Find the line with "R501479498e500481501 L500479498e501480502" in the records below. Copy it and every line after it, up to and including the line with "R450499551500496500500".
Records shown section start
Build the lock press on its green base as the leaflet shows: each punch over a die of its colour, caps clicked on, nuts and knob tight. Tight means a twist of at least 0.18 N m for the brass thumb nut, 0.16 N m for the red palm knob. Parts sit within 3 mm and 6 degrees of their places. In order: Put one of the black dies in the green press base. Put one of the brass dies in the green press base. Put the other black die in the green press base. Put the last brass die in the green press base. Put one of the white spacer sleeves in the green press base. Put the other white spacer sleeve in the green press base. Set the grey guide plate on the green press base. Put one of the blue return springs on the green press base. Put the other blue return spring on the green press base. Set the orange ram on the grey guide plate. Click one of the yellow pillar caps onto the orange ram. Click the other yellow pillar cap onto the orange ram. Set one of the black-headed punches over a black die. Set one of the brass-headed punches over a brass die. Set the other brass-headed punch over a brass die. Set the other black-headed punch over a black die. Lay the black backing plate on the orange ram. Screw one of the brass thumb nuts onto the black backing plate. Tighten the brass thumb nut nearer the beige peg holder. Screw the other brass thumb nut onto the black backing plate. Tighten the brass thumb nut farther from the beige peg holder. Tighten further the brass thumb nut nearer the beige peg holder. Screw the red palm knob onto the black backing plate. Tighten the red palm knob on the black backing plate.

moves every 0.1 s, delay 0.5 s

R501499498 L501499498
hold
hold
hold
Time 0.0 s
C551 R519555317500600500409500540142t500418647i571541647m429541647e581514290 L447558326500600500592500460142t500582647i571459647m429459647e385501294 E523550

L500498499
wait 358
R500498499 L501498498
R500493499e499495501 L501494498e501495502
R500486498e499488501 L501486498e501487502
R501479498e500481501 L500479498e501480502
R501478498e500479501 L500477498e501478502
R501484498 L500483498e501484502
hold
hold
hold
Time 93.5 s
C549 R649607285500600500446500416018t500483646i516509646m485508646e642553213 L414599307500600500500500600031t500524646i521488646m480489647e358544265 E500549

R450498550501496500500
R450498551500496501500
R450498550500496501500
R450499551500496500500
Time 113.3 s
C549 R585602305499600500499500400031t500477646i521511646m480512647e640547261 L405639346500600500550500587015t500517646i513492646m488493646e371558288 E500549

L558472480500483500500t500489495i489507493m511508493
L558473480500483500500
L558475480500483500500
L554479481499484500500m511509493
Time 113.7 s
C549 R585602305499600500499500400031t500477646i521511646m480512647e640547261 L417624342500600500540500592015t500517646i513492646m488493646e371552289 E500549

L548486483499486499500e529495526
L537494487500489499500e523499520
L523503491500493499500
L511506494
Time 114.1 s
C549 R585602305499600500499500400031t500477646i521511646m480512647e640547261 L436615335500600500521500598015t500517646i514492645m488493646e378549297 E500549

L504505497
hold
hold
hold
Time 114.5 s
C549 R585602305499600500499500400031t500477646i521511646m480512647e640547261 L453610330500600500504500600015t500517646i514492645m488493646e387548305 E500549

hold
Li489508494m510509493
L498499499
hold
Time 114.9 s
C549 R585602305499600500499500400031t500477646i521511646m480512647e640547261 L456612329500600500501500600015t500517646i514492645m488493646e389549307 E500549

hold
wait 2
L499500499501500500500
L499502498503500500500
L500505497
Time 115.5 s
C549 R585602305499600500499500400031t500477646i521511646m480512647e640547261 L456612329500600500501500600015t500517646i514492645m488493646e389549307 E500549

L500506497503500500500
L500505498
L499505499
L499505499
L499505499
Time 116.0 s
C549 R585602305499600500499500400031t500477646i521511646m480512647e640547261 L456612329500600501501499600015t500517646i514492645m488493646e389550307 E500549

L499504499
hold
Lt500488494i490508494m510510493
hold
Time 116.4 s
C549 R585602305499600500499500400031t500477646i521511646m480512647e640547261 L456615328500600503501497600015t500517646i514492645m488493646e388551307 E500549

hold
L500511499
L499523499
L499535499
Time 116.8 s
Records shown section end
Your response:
R501479498e500481501 L500479498e501480502
R501478498e500479501 L500477498e501478502
R501484498 L500483498e501484502
hold
hold
hold
Time 93.5 s
C549 R649607285500600500446500416018t500483646i516509646m485508646e642553213 L414599307500600500500500600031t500524646i521488646m480489647e358544265 E500549

R450498550501496500500
R450498551500496501500
R450498550500496501500
R450499551500496500500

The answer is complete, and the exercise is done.